At some point this week, the dog crapped in the cage, as animals are known to do. Normally, the dog can wait until the owner gets home to let him outside and do his business, but today he had to go. To make matters worse, I guess the dog decided to play in the pile since he didn't have much else to do-do and when the owner got home, the dog was apparently covered in it.

So now the dog desparately needed a bath. Unfortunately, the bathtub is on the second floor by way of spiral stair case and did I happen to mention it was a 70 pound dog? He couldn't carry the dog up the steps, he had to drag him, dog covered in his own poop, up a spiral staircase and into the bathtub. The dog got clean but the cage is still soiled and now my friend has the carpet to worry about, like a trail of breadcrumbs from cage to tub.

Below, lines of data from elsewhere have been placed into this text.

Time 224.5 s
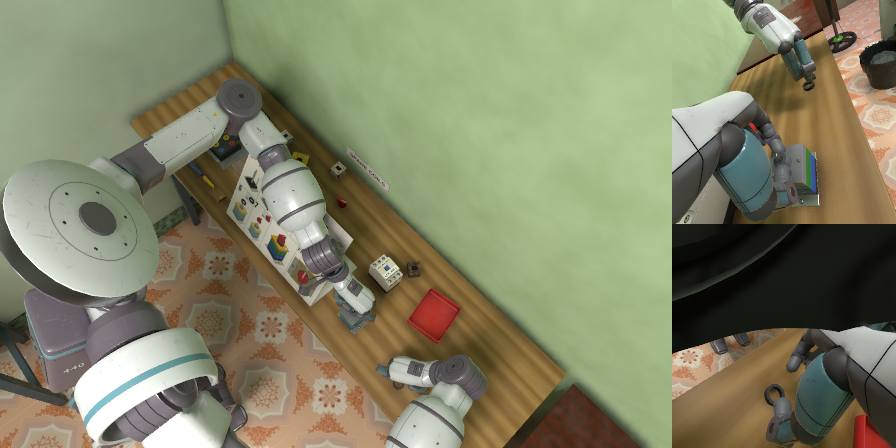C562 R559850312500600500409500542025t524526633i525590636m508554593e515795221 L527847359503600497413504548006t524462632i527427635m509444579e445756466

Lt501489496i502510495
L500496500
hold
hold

The carpet he's still working on trying to make doody-free but the cage, that should be easy. The bars are steel and the floor is durable plastic. Nothing is going to stain. However, my friend does not have a water spout on the outside of his apartment and certainly no water hose. I mean why would you need a water hose if you have nothing to plug it in to? So the tough question: What do you do?

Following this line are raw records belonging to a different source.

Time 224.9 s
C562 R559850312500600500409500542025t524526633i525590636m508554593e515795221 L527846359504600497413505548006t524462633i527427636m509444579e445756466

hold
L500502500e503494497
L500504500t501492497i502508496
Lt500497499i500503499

Well I'll tell you what he did. He's got a nice lake-view apartment. A lake I say? That's right. He got the bright idea to submerge the steel cage into the lake to wash out the contaminate. It was a solid idea, something that might be worth pursuing except for one thing. He assumed (probably correctly) the apartment owners would frown upon him washing dog dookie into their man-made lake which is normally used for the viewing pleasure of hundreds of residents. There's a simple solution to that - he decided to do it in the cover of darkness.

Out of sight, out of mind.

With as much stealth as possible, my friend hauled the enormous steel cage out back to the lake (it's more of a pond actually), pushed it down into the water with as little as a noise-making splash as possible, to submerge the floor of the case where most of the fecal matter lie, trying to not lose control of the cage where it would float out to the middle of the waterway and partially sink. I say partially sink because the pond-lake probably isn't deep enough to submerge the cage completely and come daylight, the residents would look upon their pond-lake, gazing at the ducks, swans, geese, small man-made waterfall and one partially submerged steel cage covered in dog feces.

His fears were allayed however, he didn't lose control of the cage and I guess the mission was a success. The cage is back in the comfort of his apartment, clean and tidy, awaiting the day for the 70 pound dog to mess it all up again.

You can't make this stuff up.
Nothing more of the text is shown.